An Atheist Philosopher Dies

This strikes me as bone-crushingly sad. The Atlantic ran a short piece and posted a short documentary on the death of philosopher, Herbert Fingarette. The article opens with what can be considered the bottom line:

In his 1996 book about death, Herbert Fingarette argued that fearing one’s own demise was irrational. When you die, he wrote, “there is nothing.” Why should we fear the absence of being when we won’t be there ourselves to suffer it?

Twenty years later, facing his own mortality, the philosopher realized that he’d been wrong.

In my experience it is common for atheists to deal with the shadow of death with exactly those words. They have been spoken to me as a kind of catch-all rejoinder to the Christian hope of life beyond death. The Christian argues that our hope lies in the presence of God in this life and the assurance of life with God after physical death.
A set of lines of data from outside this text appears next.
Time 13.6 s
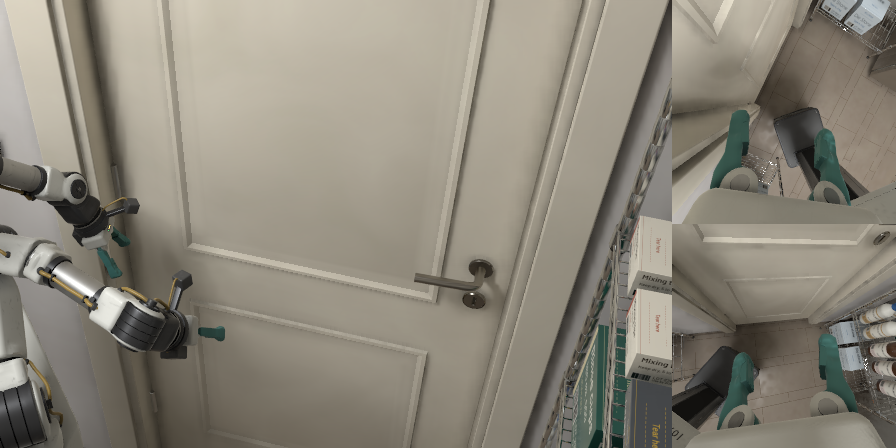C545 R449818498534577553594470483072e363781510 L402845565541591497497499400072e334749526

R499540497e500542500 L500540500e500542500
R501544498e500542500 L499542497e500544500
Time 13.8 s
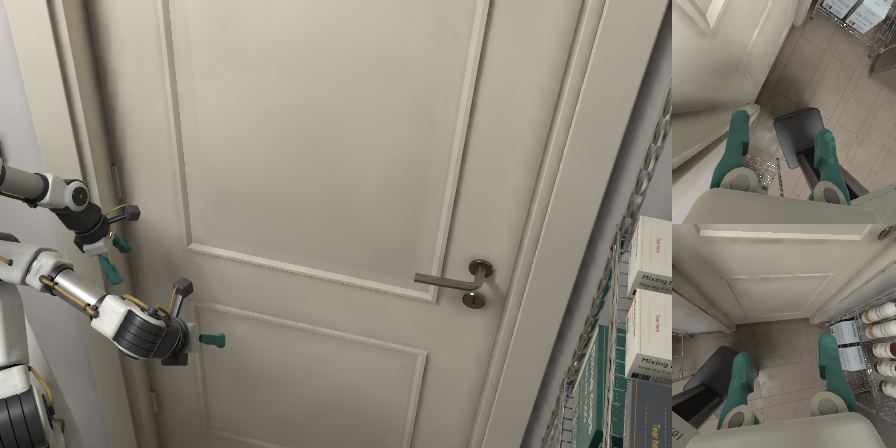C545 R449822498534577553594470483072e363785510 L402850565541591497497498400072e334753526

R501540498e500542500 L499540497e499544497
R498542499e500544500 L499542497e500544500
It is not a simple childish “pie in the sky” wish, but one based on good authority, argument, and experience.

Because most atheists find this Christian belief to be silly, and because they cannot escape death, the response is often some version of, “well, it doesn’t matter. We simply cease to exist anyway.”

But with that moment looming, Fingarette found that empty. His life was far to weighty for this kind of brushing-aside of every human being’s most momentous moment. He says,

“It haunts me, the idea of dying soon, whether there’s a good reason or not,” he says in Andrew Hasse’s short documentary Being 97. “I walk around often and ask myself, ‘What is the point of it all?’ There must be something I’m missing. I wish I knew.”

Fingarette’s tragic story carries with it one final lesson. Atheism simply cannot carry the weight of a human soul. It seemingly has answers for everything and epithets for people who are simple enough to keep believing in “fairy tales”, but in the end it fails the most important of all questions. In Fingarette’s words, “What is the point of it all?”

There is an answer to that question. It is not pablum. It is not a placebo. It is found in intimate connection with the Truth of things. It is found in life with Life itself made manifest to us in Jesus Christ.